A quick diagnostic test involves giving a dose of a benzodiazepine and watching for improvement. In catatonia, this often produces a dramatic and rapid response, with a previously mute, immobile person beginning to speak and move within minutes. This response both confirms the diagnosis and begins treatment.

Treatment and Recovery

Benzodiazepines are the first-line treatment and work in 66% to 100% of cases. Treatment typically starts at a low dose, and if the person doesn’t respond, the dose is gradually increased every 24 to 48 hours. If benzodiazepines fail, electroconvulsive therapy (ECT) is the next step. ECT has strong evidence behind it: in the largest study to date, 89% of 63 patients with catatonia responded to bilateral ECT. Across multiple studies, response rates typically range from 59% to 93%, with several showing rates above 85%. Even among people who didn’t respond to benzodiazepines, roughly 89% improved with ECT.

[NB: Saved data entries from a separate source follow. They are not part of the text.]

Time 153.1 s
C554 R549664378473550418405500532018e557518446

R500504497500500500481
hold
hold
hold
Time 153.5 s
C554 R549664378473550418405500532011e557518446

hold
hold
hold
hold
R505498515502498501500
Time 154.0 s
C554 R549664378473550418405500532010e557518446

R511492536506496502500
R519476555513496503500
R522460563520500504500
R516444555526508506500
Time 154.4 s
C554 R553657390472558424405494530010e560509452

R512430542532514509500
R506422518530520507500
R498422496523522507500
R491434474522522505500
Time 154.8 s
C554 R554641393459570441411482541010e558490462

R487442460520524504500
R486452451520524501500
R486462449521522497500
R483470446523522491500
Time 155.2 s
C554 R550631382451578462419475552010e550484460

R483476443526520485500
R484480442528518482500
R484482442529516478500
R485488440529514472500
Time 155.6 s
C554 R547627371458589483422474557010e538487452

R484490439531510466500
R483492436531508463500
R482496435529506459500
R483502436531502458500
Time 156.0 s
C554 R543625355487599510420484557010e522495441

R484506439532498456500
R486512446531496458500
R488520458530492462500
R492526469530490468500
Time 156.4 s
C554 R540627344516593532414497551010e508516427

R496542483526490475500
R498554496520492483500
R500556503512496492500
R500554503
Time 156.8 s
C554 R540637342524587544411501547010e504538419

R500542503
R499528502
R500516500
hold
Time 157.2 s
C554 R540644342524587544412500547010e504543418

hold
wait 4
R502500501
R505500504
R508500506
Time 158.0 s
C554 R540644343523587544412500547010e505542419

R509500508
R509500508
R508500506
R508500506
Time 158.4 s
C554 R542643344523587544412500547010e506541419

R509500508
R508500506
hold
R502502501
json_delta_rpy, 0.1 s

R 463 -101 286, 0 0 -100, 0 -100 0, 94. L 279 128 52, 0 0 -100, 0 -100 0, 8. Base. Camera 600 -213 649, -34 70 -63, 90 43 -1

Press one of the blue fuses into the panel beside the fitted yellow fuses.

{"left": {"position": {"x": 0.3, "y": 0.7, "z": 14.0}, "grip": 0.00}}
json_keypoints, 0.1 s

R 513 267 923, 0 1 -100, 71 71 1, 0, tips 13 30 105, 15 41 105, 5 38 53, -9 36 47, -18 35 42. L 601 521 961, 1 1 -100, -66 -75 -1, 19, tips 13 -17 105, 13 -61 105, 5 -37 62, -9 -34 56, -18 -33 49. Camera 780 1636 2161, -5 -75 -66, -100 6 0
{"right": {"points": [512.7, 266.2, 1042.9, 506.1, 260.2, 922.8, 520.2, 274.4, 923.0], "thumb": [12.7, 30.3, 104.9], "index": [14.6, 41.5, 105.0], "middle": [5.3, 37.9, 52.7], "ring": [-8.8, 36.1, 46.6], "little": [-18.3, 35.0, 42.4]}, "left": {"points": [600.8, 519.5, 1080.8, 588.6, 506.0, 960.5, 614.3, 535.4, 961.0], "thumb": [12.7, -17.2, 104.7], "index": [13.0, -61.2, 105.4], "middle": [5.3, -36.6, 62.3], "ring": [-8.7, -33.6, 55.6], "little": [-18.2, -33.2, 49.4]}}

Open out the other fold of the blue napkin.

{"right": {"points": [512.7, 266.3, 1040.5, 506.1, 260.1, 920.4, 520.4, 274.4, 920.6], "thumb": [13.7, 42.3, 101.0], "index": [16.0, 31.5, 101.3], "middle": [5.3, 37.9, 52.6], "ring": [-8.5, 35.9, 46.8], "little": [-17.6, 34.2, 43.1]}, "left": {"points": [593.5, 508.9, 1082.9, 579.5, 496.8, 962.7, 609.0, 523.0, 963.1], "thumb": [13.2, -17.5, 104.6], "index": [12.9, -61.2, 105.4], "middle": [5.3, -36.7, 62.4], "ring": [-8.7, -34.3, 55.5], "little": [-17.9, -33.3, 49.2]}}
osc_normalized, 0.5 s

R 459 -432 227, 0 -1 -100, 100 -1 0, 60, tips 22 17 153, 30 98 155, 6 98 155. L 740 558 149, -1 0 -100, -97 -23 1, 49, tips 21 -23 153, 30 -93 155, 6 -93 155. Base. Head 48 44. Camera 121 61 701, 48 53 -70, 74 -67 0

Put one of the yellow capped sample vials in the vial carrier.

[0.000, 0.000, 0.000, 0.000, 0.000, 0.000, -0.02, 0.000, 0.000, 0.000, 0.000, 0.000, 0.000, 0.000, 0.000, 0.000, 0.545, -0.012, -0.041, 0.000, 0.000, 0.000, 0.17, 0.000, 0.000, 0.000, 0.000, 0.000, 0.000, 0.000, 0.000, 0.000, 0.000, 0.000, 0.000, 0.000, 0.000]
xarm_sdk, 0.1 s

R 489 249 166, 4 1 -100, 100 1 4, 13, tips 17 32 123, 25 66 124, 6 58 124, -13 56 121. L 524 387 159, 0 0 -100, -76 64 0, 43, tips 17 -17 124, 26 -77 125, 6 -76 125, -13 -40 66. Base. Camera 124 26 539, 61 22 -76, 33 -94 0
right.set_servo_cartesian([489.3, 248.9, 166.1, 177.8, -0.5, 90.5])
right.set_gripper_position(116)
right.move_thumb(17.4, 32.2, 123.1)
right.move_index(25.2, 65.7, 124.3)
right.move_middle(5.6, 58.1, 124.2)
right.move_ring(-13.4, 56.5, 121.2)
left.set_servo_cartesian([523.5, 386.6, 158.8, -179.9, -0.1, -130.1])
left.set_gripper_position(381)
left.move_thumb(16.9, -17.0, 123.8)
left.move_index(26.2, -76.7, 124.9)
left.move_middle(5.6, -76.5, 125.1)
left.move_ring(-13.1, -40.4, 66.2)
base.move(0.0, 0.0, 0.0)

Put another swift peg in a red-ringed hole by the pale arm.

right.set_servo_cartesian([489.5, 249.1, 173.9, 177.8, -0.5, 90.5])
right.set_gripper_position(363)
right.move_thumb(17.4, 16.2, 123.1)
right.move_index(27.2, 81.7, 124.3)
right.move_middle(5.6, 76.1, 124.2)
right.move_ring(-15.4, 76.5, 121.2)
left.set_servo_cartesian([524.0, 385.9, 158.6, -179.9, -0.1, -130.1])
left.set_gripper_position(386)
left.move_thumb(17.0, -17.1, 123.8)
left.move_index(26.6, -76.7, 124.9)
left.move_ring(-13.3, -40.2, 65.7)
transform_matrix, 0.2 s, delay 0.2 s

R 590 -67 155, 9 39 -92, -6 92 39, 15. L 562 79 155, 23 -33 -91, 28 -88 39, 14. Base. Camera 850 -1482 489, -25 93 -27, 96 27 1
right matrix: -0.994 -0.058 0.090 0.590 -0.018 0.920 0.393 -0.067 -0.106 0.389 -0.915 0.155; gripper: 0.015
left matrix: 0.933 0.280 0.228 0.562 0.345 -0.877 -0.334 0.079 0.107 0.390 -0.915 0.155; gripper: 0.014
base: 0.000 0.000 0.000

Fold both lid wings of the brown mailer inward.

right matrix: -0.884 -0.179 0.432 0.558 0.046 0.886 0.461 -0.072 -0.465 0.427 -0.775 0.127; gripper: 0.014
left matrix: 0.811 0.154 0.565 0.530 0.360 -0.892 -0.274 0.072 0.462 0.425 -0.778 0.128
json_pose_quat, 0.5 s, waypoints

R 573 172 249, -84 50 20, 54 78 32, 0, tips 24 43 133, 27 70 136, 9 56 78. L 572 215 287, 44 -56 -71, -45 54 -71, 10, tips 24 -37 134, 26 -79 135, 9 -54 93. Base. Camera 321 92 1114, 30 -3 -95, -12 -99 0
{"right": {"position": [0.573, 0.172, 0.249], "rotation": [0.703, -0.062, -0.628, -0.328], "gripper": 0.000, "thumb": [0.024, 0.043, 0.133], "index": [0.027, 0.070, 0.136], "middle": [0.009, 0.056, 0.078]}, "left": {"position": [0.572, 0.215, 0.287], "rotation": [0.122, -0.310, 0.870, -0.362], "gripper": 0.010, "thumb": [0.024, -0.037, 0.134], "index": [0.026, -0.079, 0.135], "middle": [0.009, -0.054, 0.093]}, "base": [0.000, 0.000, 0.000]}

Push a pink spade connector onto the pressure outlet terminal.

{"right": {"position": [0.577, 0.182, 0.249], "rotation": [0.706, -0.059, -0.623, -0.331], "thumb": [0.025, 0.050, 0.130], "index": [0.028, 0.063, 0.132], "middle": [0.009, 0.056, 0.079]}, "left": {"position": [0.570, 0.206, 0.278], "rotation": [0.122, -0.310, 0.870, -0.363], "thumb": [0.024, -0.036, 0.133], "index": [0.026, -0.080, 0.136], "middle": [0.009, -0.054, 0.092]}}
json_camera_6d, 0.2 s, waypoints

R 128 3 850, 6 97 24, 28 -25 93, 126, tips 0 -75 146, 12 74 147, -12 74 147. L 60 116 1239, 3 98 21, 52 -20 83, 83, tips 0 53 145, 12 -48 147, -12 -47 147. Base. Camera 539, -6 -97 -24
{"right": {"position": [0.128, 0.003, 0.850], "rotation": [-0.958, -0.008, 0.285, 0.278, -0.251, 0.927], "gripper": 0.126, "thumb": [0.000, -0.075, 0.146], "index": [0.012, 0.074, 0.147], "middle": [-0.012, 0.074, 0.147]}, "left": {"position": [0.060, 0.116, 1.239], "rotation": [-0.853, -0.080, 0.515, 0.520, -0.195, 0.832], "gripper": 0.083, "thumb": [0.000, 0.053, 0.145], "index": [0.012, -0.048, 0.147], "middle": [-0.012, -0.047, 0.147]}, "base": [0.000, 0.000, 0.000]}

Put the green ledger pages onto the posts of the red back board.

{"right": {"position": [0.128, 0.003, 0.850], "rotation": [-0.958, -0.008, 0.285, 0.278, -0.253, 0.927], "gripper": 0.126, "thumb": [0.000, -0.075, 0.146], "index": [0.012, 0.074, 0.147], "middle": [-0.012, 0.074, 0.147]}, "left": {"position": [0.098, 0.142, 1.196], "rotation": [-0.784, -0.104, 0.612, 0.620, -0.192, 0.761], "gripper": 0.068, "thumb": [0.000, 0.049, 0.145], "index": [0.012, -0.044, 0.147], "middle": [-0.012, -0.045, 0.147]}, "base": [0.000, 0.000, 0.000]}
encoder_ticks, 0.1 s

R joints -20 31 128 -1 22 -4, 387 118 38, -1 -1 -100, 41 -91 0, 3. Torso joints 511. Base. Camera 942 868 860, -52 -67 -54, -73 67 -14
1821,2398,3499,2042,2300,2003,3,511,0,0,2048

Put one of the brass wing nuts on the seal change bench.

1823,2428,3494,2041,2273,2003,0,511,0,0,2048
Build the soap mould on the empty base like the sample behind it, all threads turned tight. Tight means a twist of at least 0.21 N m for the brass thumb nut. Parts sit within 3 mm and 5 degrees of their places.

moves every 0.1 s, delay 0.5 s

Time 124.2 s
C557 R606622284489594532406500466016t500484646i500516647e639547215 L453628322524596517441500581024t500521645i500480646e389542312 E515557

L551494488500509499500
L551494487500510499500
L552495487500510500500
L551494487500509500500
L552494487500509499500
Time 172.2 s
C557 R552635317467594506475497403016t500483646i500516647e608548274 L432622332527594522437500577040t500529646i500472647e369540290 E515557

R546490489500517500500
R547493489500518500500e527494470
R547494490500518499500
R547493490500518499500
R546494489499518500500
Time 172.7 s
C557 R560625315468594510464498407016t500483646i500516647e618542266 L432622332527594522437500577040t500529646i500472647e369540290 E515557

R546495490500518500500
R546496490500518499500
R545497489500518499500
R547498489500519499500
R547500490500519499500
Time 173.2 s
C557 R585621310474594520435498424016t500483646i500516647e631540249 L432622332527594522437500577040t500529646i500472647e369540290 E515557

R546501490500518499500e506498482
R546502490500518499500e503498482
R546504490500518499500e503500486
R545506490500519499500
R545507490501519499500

For people with schizophrenia specifically, treatment requires a careful balance. Certain antipsychotic medications, particularly older ones, can actually worsen catatonia or trigger a dangerous condition called neuroleptic malignant syndrome, which closely resembles malignant catatonia. This is one reason accurate diagnosis matters so much.

Physical Risks of Prolonged Catatonia

When catatonia goes unrecognized or untreated, the prolonged immobility creates serious medical dangers. People who cannot move for days or weeks are at risk for blood clots, particularly pulmonary embolism, which can be fatal. Pressure ulcers develop on skin compressed against a bed or chair. Muscles can waste and permanently shorten into contractures. Breakdown of muscle tissue (rhabdomyolysis) can lead to kidney failure. People who stop eating and drinking face dehydration, malnutrition, and aspiration pneumonia if they inhale food or liquid into their lungs.

These complications are a major reason catatonia carries increased morbidity and mortality. They are largely preventable with prompt recognition and treatment.

Malignant Catatonia

The most dangerous form is malignant catatonia, which involves the breakdown of the body’s automatic regulatory systems. Signs include dangerously high body temperature, rapid heart rate, heavy sweating, unstable blood pressure, and bluish discoloration of the skin around the lips and fingernails from low blood oxygen. Because the brain loses control of the body’s automatic processes, malignant catatonia is fatal without emergency treatment. It requires immediate medical intervention and is treated as a psychiatric emergency distinct from ordinary catatonia.